What were some of the riskier names? Can you share them or are they just on the cutting room floor,
never to be mentioned again?
Some of the more interesting names were, I think when there was no agreement on names,
consisted of names like Burano, Pumlico, which is a plumbing company in London.
And the list of five names that included Kedro in the end that went for final legal verification
included Braze, which kind of worked because it referred to welding or stitching
together pieces, which is what the pipeline does. We had Knittic as well, which is kind of with a K,
which was trying to also playing with that whole thing of knitting things together.
Knitting.
Yeah, Knittic. You see, it doesn't work when you try and say it. So that's one of the reasons why
this name failed. And then Spindle, because we're trying to reference a whole thing of many threads
joining together. I then Spindle, because we're trying to reference a whole thing of many threads joining together.
I like Spindle.
Yeah.
But all of those names failed the legal verification
of that figure in the end.
There's no worse feeling than when you come up
with the perfect name, and then you go do all your due diligence,
and somebody else is using it.
And you're like, no!
Yeah.
The checks also included like github
repositories as well because we knew we'd have to survive um and that's it so it was really just it
was an adventure to find the name and i'm really glad that we settled on kedra it was the one that
fit some good things about the name kedra so i think i either wrote this up at one point or i
need to write up the anatomy of a good name and i'll say two syllables, great. The fact that you can spell it
easily after hearing the word, great. It's not ambiguous in that way. But it is intriguing
because when you hear it, you don't know what it means. There's no immediate attachment, at least
in my mind, maybe to native Greek speakers that there are, but to an American mind, there's no
immediate attachment to anything. So it kind of stands on its own.
That's true.
That's true.
We never thought of it, and thank you.
I will give those reasons to the team.
You get the seal of approval.
Let's move on to the point, too, that you mentioned,
kind of the community side and the documentation
and how to figure out kind of where the community meets,
the code of conduct, all of these different things.

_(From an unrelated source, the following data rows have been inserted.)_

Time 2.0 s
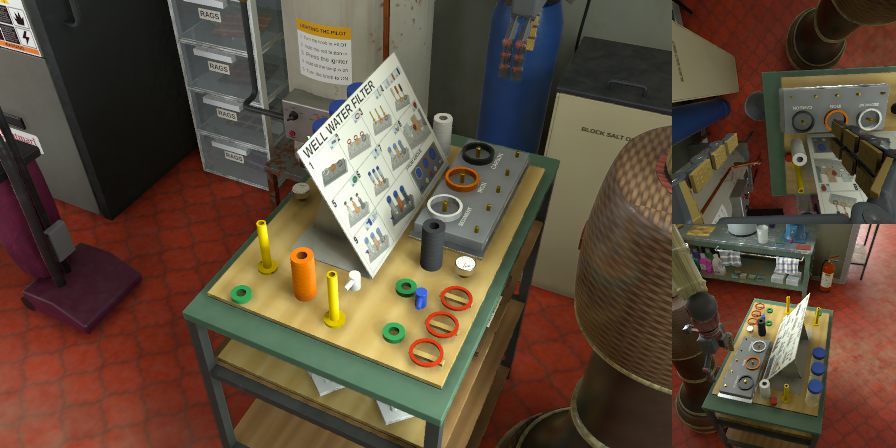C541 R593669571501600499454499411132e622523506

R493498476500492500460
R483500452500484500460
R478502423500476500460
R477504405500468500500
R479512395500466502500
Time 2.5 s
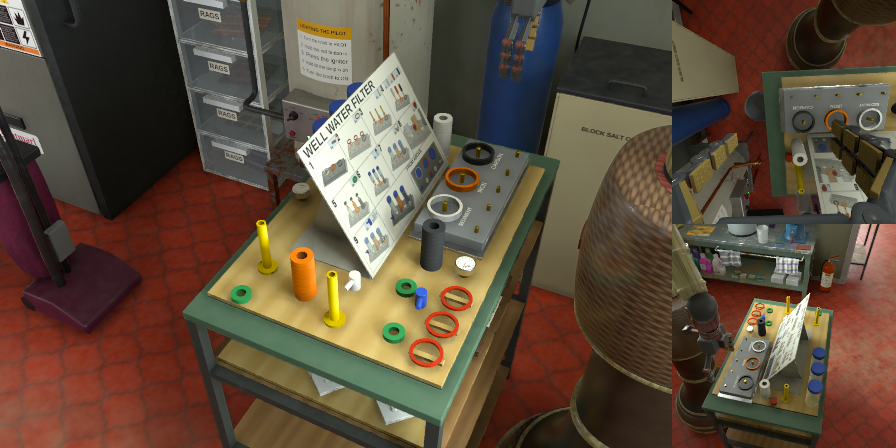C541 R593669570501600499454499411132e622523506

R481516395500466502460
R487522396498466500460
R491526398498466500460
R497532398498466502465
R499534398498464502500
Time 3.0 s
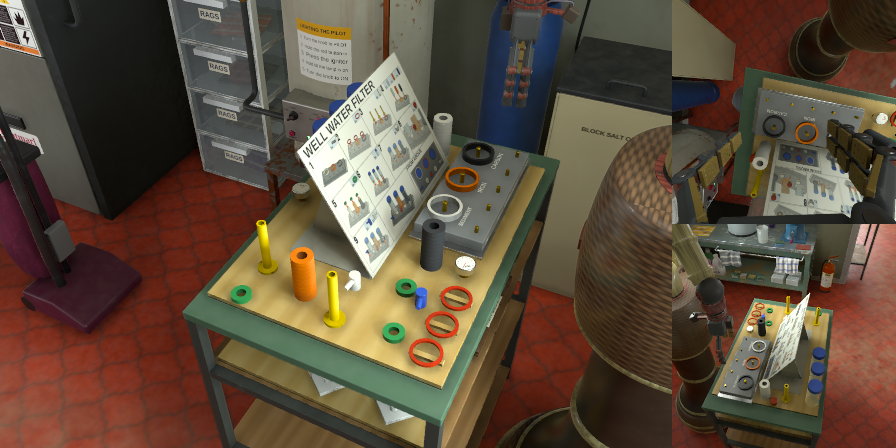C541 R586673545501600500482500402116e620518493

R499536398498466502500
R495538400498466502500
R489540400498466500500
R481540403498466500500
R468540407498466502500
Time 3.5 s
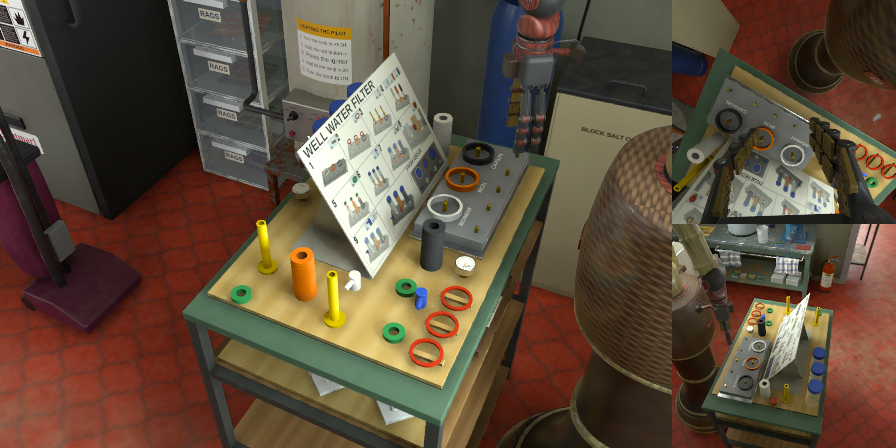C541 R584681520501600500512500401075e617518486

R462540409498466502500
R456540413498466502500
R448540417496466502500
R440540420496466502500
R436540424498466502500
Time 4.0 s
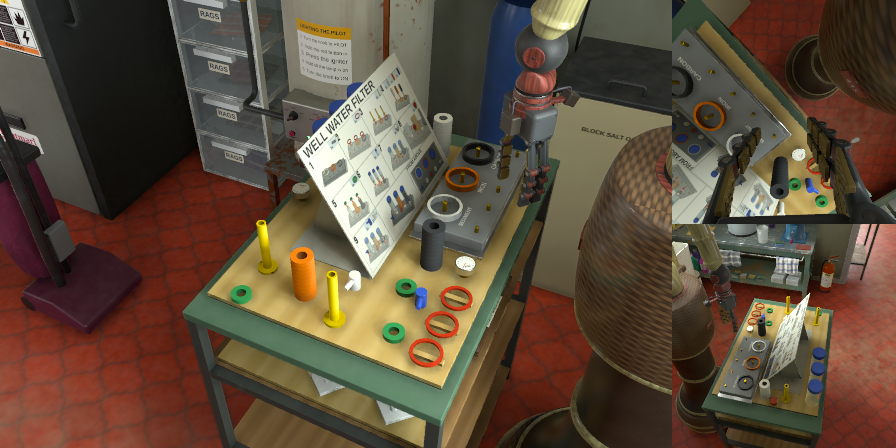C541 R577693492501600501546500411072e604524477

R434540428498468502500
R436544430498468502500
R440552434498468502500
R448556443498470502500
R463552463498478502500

I'm curious because you seem to have checked all the boxes.
We look at a lot of open source projects.
I look at Kedro and thought, okay, Apache license, they got a license, they got a code
of conduct, they have a documentation.
As I said, I've been impressed with the documentation.
So it seems like there was at least knowledge of we need to do this correctly.
And then also, here is our effort at correctly.
So I'm curious curious was there research gone
into how to open source a project or had people on the team done it before how did you guys know
like what boxes to check and which things you really needed to address before you could open
source it so the motivation for great documentation actually came from our technical lead for a while
he'd been passionate about the idea
of creating an end-to-end tutorial.
So you'll see Chapter 3 in the documentation.
It takes you through this amazing space flights tutorial.
It takes about two hours to run through everything
and gets you acquainted from beginner
all the way to intermediate functionality in Kedro.
I think it was Ivan's passion for the users
and them being able to learn and understand the tool because Kedro. I think it was Ivan's passion for the users and them being able to like learn and
understand the tool because Kedro documentation before that had literally just been kind of like
the API docs and the user guide where we describe kind of like how the individual parts of the
library like the pipeline, the nodes and the data catalog work. So really kudos to Ivan thinking and pioneering
that we need to do better
in terms of like how we explain these things
and also using this as a solution
for the fact that we couldn't host a Slack channel
when we open sourced.
But in terms of like,
how do we set up the code of conduct
and how do we think about like,
kind of like this practice
with how we set up like a GitHub repository.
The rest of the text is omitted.